DNA methylation in Neuronal and Glial Differentiation

神经元和神经胶质分化中的 DNA 甲基化

• 批准号: 6893361
• 负责人: Guoping Fan
• 金额: $ 35.83万
• 依托单位: UNIVERSITY OF CALIFORNIA LOS ANGELES
• 依托单位国家: 美国
• 财政年份: 2003
• 资助国家: 美国
• 起止时间: 2003-05-01 至 2008-04-30
• 项目状态: 已结题
• 来源: https://reporter.nih.gov/project-details/6893361
• 关键词: DNA methylation; apoptosis; biological models; cell differentiation; cell proliferation; electrophysiology; gene expression; genetically modified animals; glia; hippocampus; laboratory mouse; mutant; nerve stem cell; neurogenesis; neurogenetics; neurons; p53 gene /protein; synapses; terminal nick end labeling

DESCRIPTION (provided by applicant): DNA methylation is a major epigenetic factor involved in gene regulation, genomic imprinting, and X-chromosome inactivation. Aberrant DNA methylation has been associated with several human mental retardation disorders including Rett, ICF, Fragile-X, and ATRX syndromes. However, little is known about how DNA methylation changes perturb neural function and lead to neurological disorders. The long-term objective of our research is to elucidate the role of DNA methylation in neural development and function. Using the conditional gene knockout approach, we have recently constructed a strain of mutant mice in which the maintenance methyltransferase gene Dnmtl is deleted exclusively in precursor cells of the central nervous system (CNS). Dnmtl deficiency in CNS precursor cells causes significant demethylation in differentiating neurons and glial cells. Mutant embryos carrying 95 percent of hypomethylated CNS cells die immediately after birth, indicating that hypomethylation disrupts vital CNS function for animal survival. In mosaic animals carrying 30 percent of Dnmtl-/- cells in the embryonic CNS, mutant cells are selectively eliminated during postnatal maturation, showing that methylation is also important for the survival of postnatal CNS cells. The goal of this proposal is to characterize the neural defects in the hypomethylated brain and define the molecular mechanism by which DNA hypomethylation influences the survival and differentiation of neurons and glia. Our working hypothesis is that DNA hypomethylation results in inappropriate expression of many neural genes, which subsequently leads to multiple defects during CNS development. We therefore propose the following Specific Aims: 1. To determine the effect of DNA hypomethylation on the cell fate determination of CNS precursor cells. 2. To determine whether DNA hypomethylation affects neuronal maturation and synaptic function. 3. To define the mechanism of cell death triggered by DNA hypomethylation in the postnatal CNS environment. The proposed study may provide fundamental insights into the role of DNA methylation in neural development as well as the disease mechanism underlying certain mental retardation disorders.
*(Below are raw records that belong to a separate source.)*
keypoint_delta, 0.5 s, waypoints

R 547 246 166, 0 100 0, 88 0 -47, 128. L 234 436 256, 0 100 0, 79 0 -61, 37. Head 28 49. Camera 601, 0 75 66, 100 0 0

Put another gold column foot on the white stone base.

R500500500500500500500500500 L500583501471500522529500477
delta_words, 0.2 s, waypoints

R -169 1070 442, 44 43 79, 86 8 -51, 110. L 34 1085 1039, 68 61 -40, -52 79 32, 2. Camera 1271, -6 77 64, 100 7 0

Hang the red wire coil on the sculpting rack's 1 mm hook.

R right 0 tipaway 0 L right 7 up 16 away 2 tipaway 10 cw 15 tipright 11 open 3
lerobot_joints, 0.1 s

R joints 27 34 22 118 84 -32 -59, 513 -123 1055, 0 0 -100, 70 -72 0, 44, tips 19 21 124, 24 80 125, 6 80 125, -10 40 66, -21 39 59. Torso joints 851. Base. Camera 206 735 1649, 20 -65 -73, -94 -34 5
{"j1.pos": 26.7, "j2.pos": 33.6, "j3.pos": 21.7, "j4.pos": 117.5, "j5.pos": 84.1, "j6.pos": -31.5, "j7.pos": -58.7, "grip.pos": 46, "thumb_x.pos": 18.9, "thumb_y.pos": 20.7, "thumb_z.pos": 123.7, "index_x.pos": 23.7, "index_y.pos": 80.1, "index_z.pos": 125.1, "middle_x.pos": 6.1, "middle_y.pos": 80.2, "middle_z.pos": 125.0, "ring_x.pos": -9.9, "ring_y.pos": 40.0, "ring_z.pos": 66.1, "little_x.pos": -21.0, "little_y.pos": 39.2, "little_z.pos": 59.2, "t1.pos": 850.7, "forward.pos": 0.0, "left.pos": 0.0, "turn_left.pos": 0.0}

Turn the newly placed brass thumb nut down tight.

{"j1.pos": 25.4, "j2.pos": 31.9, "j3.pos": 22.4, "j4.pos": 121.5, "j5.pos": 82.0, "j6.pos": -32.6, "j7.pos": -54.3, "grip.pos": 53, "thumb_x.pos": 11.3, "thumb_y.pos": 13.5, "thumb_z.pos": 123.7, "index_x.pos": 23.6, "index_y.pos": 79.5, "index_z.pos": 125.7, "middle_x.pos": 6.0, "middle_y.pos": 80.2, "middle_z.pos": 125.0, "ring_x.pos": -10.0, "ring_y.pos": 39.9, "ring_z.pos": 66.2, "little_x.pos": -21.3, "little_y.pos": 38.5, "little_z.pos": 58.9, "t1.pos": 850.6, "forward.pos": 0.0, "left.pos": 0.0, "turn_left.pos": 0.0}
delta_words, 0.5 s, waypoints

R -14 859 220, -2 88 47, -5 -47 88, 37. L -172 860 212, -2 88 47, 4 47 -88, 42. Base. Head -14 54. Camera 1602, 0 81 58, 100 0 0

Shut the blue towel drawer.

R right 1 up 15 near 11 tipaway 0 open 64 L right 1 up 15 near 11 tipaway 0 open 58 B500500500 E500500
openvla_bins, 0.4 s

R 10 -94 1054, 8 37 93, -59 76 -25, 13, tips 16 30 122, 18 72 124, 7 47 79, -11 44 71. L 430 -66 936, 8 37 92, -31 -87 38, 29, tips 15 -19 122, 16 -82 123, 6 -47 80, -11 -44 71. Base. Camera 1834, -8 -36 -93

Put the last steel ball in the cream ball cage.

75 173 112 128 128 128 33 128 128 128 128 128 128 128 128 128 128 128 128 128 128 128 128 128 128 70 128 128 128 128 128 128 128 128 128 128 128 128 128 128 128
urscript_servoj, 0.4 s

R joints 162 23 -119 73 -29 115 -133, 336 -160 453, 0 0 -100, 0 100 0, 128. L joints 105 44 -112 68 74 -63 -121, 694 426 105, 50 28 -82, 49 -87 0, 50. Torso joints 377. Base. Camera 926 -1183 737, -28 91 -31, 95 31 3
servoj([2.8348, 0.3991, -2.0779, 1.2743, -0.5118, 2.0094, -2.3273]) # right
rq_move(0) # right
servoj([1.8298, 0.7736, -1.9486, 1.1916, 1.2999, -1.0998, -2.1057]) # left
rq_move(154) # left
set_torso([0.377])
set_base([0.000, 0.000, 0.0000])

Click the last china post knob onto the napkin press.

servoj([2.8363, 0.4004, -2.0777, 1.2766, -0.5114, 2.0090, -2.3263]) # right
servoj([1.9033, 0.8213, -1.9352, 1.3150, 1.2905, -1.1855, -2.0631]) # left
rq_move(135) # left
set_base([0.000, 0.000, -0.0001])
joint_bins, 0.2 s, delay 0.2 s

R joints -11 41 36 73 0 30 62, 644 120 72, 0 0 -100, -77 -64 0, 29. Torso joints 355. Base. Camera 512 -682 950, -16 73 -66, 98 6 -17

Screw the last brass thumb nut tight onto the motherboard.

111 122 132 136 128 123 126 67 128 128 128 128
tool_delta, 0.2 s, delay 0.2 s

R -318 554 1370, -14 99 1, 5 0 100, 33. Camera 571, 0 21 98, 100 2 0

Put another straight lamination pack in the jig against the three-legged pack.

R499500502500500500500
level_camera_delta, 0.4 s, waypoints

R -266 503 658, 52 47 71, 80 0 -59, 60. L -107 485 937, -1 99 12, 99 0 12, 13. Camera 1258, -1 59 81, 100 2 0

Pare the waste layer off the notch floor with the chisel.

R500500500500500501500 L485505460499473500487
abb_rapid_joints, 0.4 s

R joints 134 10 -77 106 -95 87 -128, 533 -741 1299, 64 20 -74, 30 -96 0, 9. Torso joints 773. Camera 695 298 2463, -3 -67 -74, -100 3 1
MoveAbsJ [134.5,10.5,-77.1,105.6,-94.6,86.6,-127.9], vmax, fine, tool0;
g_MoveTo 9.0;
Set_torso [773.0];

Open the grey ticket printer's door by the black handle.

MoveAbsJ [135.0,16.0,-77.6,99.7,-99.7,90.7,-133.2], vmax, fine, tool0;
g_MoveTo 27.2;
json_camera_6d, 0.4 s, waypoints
描述(由申请人提供)：DNA甲基化是参与基因调控、基因组印记和X染色体失活的主要表观遗传因素。DNA甲基化异常与几种人类精神发育迟滞疾病有关，包括Rett、ICF、Fragile-X和ATRX综合征。然而，人们对DNA甲基化如何改变神经功能并导致神经疾病知之甚少。我们研究的长期目标是阐明DNA甲基化在神经发育和功能中的作用。利用条件性基因敲除方法，我们最近构建了一种突变小鼠，其中维持甲基转移酶基因Dnmt1在中枢神经系统(CNS)的前体细胞中完全缺失。中枢神经系统前体细胞DNMTL缺乏导致分化中神经元和神经胶质细胞的显著去甲基化。携带95%低甲基化CNS细胞的突变胚胎在出生后立即死亡，这表明低甲基化扰乱了动物生存所必需的CNS功能。在胚胎CNS中携带30%DNMTL-/-细胞的镶嵌动物中，突变细胞在出生后成熟过程中被选择性地消除，表明甲基化对出生后CNS细胞的生存也是重要的。该建议的目的是描述低甲基化大脑中的神经缺陷，并确定DNA低甲基化影响神经元和神经胶质细胞存活和分化的分子机制。我们的工作假设是DNA低甲基化导致许多神经基因的不适当表达，从而导致中枢神经系统发育过程中的多个缺陷。因此，我们提出了以下具体目标：1.确定DNA低甲基化对中枢神经系统前体细胞命运决定的影响。2.探讨DNA低甲基化对神经元成熟和突触功能的影响。3.明确DNA低甲基化在出生后中枢神经系统环境中引发细胞死亡的机制。这项拟议的研究可能会为DNA甲基化在神经发育中的作用以及某些精神发育迟滞障碍的疾病机制提供基本的见解。